Thank you So Much @gus your answer was directly to the point. but I would like to mention that this is the default teleport.yaml generated. I hope this bug could be fixed in the generator.

1 Like

@Otosamaa Interesting - you’re absolutely right. I’ll look at whether we can get that changed in future. Glad you’ve got it fixed for now.

@gus How to mark this answer as the solution?!

@Otosamaa I don’t think we have that plugin installed!

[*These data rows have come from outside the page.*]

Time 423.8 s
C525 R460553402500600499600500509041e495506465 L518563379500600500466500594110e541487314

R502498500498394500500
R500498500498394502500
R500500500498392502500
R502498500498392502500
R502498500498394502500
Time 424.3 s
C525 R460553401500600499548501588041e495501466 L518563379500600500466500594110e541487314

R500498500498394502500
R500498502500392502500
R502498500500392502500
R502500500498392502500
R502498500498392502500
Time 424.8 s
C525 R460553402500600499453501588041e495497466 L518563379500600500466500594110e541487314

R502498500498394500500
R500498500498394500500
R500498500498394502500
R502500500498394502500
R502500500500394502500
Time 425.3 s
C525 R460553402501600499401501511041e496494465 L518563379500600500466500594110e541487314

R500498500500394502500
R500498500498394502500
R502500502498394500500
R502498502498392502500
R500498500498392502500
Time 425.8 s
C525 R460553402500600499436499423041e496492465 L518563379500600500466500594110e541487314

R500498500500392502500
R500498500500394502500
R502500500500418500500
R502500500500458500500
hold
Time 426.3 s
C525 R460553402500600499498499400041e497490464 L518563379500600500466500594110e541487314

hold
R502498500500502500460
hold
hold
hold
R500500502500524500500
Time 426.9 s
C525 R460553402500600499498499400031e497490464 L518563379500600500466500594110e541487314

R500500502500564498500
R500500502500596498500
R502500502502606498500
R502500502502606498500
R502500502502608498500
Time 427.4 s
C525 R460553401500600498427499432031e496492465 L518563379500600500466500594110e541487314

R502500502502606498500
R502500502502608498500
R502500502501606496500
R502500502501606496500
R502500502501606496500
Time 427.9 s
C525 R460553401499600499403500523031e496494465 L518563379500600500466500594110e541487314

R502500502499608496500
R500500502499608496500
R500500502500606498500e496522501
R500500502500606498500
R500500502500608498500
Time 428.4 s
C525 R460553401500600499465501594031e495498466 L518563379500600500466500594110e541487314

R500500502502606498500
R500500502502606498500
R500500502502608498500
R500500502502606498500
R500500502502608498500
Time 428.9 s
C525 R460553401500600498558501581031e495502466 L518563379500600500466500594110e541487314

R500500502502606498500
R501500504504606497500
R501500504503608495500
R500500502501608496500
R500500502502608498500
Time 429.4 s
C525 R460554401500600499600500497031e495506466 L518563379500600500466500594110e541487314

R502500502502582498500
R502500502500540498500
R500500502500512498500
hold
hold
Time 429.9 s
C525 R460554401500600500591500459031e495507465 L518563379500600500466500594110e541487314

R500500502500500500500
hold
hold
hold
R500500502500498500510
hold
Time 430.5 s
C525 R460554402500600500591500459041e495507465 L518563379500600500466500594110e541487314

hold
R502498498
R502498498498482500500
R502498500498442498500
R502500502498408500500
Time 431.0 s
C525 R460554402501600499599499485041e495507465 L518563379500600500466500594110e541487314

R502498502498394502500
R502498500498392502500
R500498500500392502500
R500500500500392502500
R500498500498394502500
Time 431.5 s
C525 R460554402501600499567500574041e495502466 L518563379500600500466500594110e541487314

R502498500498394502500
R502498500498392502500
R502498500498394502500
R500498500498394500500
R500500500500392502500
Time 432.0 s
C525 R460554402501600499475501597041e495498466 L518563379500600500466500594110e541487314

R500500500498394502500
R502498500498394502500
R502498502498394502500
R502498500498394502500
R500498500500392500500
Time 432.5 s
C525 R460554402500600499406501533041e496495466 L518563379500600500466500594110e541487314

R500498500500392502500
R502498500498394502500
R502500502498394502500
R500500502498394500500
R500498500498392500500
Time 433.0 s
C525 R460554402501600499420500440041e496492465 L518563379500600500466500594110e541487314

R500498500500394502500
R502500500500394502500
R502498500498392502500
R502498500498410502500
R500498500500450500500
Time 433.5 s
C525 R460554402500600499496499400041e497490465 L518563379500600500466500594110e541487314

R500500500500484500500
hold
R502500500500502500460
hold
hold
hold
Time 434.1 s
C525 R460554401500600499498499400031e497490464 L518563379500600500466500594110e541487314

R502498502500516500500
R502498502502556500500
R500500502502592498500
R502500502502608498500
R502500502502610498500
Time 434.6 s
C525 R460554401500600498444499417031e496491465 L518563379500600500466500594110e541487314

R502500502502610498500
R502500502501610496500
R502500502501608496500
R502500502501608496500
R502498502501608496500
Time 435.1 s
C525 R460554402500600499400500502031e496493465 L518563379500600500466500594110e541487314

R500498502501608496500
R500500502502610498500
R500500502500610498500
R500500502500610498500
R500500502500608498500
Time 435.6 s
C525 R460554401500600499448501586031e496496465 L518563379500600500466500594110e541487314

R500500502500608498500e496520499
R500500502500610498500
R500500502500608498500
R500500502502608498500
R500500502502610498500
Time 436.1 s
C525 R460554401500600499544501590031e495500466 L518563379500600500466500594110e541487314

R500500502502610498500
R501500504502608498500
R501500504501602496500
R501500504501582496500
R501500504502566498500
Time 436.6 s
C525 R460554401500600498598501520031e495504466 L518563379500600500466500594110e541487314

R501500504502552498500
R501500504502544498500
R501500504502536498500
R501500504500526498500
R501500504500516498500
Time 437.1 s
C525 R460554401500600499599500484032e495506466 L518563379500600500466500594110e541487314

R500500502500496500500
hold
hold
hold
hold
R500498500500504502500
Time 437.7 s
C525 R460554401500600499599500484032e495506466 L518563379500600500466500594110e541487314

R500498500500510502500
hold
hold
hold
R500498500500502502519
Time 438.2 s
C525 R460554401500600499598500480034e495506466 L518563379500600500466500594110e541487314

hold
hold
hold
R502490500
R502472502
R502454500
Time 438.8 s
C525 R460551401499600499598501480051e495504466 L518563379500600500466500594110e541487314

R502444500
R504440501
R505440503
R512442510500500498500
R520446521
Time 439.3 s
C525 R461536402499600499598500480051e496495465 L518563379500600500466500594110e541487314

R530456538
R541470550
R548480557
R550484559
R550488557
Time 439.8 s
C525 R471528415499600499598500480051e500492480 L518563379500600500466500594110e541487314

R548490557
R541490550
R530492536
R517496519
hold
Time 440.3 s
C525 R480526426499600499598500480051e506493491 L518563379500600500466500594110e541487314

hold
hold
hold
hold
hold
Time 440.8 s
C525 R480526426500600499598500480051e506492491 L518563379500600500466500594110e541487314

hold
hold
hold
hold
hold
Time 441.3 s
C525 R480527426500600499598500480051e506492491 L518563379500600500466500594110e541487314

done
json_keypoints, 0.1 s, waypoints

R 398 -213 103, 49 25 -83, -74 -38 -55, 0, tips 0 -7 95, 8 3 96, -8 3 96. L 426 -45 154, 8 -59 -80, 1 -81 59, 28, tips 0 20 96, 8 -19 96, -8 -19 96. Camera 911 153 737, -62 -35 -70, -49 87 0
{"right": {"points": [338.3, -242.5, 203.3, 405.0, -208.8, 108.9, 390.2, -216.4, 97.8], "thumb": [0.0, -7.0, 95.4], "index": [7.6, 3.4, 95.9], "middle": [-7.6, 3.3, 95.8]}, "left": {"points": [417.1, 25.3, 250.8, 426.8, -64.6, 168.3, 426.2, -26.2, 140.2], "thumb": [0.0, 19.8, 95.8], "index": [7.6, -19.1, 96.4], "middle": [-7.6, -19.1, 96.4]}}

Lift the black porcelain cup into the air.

Edit: figured it out and marked that answer as the solution :slight_smile:

Edit 2: I’ve raised https://github.com/gravitational/teleport/issues/2891 to address this issue.

1 Like

@piotrjaksa I think you have the same problem - you need to set your auth_servers to an actual hostname of the server rather than the bind address (0.0.0.0).

You can either delete the auth_servers entry entirely if you’re running the auth server on the same host, or set it to 127.0.0.1:3025.

@sakura See the accepted answer in this thread - it may well solve your problem.

Thanks so much for your effort, and thanks for the ticket raised. The system is running greatly on staging environment and should be moved to production soon. :smiley::smiley:

1 Like

Thanks for your suggestion. Unfortunately no difference with this fix. Still same issues.

@piotrjaksa

  1. Did you delete the auth_servers entry completely or did you change it? If you changed it, what did you change it to?

  2. Have you restarted Teleport since making this change?

  3. Can you please try stopping Teleport, deleting the contents of /var/lib/teleport, then restarting Teleport and adding a node? This will wipe out your cluster database completely but I’m presuming this is a staging/test cluster so it shouldn’t matter.